LAS MADRES
"Misterioso delito". Bajo este
título, en un diario de Nápoles, apareció este suelto: "Una impresionante
tragedia hizo explosión ayer en un café próximo a la estación. El joven Luis
Guarino, de veintiséis años, acababa de entrar en el local y aún estaba
acercándose al mostrador, cuando se levantó de su mesa Casimiro Ardesi, comerciante,
de 52 años, quien sin decir palabra le abocó su revólver y lo ultimó de varios
disparos a quemarropa. Cumplido el delito, Ardesi se quitó también la
vida".
"Ha podido establecerse que Ardesi y
Guarino no se conocían. Una mujer que se hallaba sentada a la misma mesa que el
comerciante, Carmela Fiorentino, ama de casa, de sesenta años, declaró que
Ardesi le había dirigido varias veces la palabra, pero sin iniciar propiamente
una conversación. El hombre, a quien la Fiorentino veía por primera vez, parecía
presa de una agitación incontenible. Iniciada una minuciosa investigación, los
motivos de la tragedia siguen envueltos en el más denso misterio. Ardesi era
soltero y no tenía sino unos parientes lejanos. Guarino, que era un honesto y
laborioso comerciante, deja a su madre, Teresa Guarino, que no ha sabido
ofrecer el menor indicio a los funcionarios encargados de la
investigación".
Tres meses más tarde, la investigación
concluyó sin resultados apreciables. El hecho fue olvidado, y habían
trascurrido dos años cuando Carmela Fiorentino, ama de casa, llamó a la puerta
del ama de casa Teresa Guarino, dijo quién era y entró.
Tomaron asiento en el comedor diario, una
frente a la otra.
Ambas eran de corta estatura; sus miradas
ofuscadas parecían que se arrastrasen con muletas: se dirigían hacia las cosas,
hacia las personas, pero no llegaban. La visitante empezó a hablar con esa voz
indiferente de quien expresa cosas que muchas veces, y por demasiado tiempo, se
ha repetido a sí mismo; cosas cuya belleza o cuyo horror ha venido, poco a
poco, a serle familiar.
En suma, Carmela Fiorentino dijo:
-¿Cree usted en Dios? En su nombre le
suplico a usted que me escuche sin interrumpir. Luego decidirá según su
voluntad. Se trata de su hijo y del mío.
Teresa Guardino no respondió.
Sus manos, sobre la mesa, parecían
separadas de ella, asumían el aspecto de un deteriorado par de guantes. En su
rostro la visitante creyó descubrir una vaga invitación a seguir hablando.

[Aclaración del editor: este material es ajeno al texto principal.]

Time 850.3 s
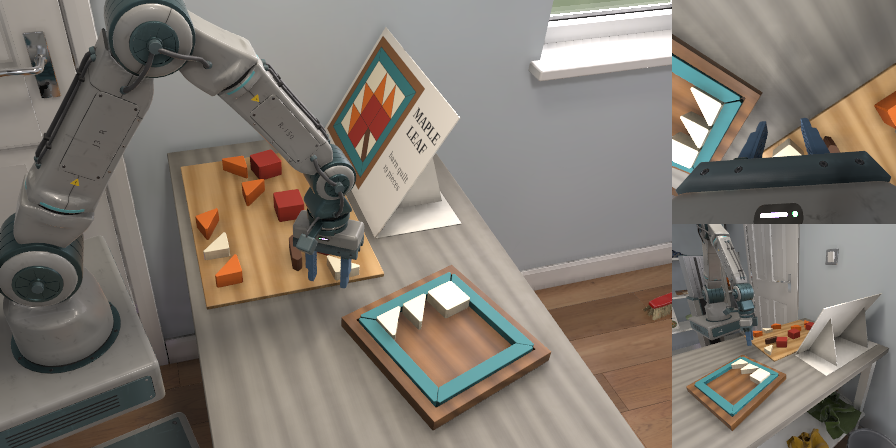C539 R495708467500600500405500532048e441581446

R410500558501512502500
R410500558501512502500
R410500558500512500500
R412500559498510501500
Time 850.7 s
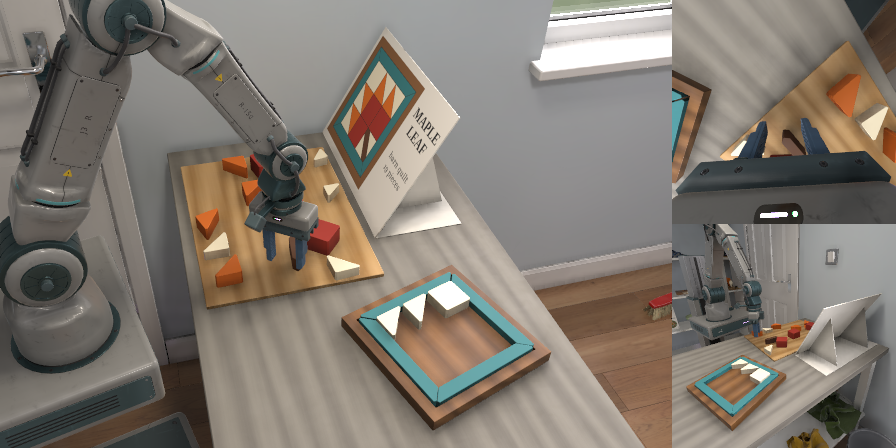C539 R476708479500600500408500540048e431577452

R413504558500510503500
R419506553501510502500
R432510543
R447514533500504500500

Comprendía uno que el dolor había cumplido su obra entre aquellas paredes; en
los cajones, que se adivinaban vacíos, rodaban lágrimas solidificadas, como
unos corales. La santa imagen de San Gennaro, en un cuadrito, miraba con
indiferencia la lámpara apagada. Carmela Fiorentino continuó:
-Mi hijo. Perdió a su padre a los cinco
años. Pero quedaba yo, y ya sabe usted lo que eso significa. He tenido siempre
este hijo; nada recuerdo que no le concierna. Crecía, pronto se convirtió en un
hombre, y yo como si todavía lo amamantara. No puedo pronunciar su nombre (se
llama Andrés) sin sentir que lo tengo en mis brazos y que le doy de mamar. Le
diré a usted cómo hemos vivido: ante todo, teníamos la pensión de su padre, y
luego yo no soy tonta. Estudié obstetricia. Pongo inyecciones, y a veces velo a
los enfermos. Respondo a todos los anuncios que ofrecen trabajo a domicilio.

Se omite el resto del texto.